🤖 AI Summary
This study investigates the welfare and revenue gaps between widely implemented static congestion pricing and theoretically optimal dynamic pricing in urban road networks. Building upon the Vickrey bottleneck model extended with a macroscopic fundamental diagram (MFD) framework and calibrated with real-world data from the San Francisco Bay Area and New York City, the paper provides the first systematic characterization of both static and dynamic tolling strategies under revenue-maximizing objectives. Theoretically, it establishes that static pricing guarantees at least 50% of the revenue achievable by dynamic pricing in the worst case. Empirically, static pricing attains 80–90% of the optimal dynamic revenue, while incurring only 8–20% higher total system costs. These findings offer both theoretical performance guarantees and empirical validation for the practical efficacy of static congestion pricing.
📝 Abstract
Congestion pricing has emerged as an effective tool for mitigating traffic congestion, yet implementing welfare or revenue-optimal dynamic tolls is often impractical. Most real-world congestion pricing deployments, including New York City's recent program, rely on significantly simpler, often static, tolls. This discrepancy motivates the question of how much revenue and welfare loss there is when real-world traffic systems use static rather than optimal dynamic pricing.
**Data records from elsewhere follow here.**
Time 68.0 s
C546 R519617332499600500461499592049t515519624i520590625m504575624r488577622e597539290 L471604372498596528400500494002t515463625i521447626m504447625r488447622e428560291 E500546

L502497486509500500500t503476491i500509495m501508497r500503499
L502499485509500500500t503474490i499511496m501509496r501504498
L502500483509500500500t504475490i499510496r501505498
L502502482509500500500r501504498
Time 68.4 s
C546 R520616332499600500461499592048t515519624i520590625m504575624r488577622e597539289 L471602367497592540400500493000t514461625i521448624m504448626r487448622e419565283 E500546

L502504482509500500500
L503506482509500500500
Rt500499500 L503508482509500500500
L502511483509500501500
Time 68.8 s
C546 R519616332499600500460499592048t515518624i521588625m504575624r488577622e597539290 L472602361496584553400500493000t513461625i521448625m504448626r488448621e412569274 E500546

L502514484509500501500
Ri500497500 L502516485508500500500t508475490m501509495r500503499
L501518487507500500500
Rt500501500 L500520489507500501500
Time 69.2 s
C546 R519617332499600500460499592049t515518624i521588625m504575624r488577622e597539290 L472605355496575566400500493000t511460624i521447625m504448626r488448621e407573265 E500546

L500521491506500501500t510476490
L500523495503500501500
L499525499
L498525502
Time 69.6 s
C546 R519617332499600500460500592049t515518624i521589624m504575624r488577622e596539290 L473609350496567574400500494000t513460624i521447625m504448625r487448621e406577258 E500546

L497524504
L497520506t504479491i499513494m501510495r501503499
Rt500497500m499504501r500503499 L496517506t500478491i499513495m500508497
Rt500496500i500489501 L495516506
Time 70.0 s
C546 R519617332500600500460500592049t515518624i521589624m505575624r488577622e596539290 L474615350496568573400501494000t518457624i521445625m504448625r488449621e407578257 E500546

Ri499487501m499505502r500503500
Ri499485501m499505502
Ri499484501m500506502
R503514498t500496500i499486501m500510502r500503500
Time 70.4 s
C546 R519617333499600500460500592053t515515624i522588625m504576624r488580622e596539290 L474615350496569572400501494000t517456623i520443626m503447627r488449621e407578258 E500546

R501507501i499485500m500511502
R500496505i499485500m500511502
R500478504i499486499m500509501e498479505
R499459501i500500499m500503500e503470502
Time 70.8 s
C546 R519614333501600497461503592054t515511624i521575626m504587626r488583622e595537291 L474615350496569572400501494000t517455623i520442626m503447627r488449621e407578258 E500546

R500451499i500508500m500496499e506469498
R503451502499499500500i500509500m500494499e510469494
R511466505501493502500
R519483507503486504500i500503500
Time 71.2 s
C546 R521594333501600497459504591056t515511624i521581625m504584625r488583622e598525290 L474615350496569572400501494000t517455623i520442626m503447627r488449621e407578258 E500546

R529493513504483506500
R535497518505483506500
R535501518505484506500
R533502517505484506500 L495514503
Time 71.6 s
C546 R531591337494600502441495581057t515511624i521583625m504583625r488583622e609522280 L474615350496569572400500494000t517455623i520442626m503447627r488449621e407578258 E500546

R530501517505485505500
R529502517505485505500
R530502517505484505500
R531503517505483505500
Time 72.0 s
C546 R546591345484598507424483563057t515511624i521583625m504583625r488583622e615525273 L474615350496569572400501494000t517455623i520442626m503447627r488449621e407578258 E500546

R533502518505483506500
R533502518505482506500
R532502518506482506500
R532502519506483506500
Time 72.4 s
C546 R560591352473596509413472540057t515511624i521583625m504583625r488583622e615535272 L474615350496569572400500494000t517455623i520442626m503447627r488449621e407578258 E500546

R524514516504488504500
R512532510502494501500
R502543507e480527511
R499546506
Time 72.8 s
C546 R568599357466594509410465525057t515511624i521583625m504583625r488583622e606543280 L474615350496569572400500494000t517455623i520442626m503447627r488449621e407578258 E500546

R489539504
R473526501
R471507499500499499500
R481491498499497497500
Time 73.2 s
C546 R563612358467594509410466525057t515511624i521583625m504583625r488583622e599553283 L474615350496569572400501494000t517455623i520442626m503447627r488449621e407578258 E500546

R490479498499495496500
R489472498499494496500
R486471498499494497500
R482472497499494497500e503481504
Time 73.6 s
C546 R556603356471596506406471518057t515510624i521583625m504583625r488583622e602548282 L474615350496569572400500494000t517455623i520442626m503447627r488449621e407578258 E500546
We address this question by analyzing the performance gap between static (simple) and dynamic (optimal) congestion pricing schemes in two canonical frameworks: Vickrey's bottleneck model with a public transit outside option and its city-scale extension based on the Macroscopic Fundamental Diagram (MFD). In both models, we first characterize the revenue-optimal static and dynamic tolling policies, which have received limited attention in prior work. In the worst-case, revenue-optimal static tolls achieve at least half of the dynamic optimal revenue and at most twice the minimum achievable system cost across a wide range of practically relevant parameter regimes, with stronger and more general guarantees in the bottleneck model than in the MFD model. We further corroborate our theoretical guarantees with numerical results based on real-world datasets from the San Francisco Bay Area and New York City, which demonstrate that static tolls achieve roughly 80-90% of the dynamic optimal revenue while incurring at most a 8-20% higher total system cost than the minimum achievable system cost.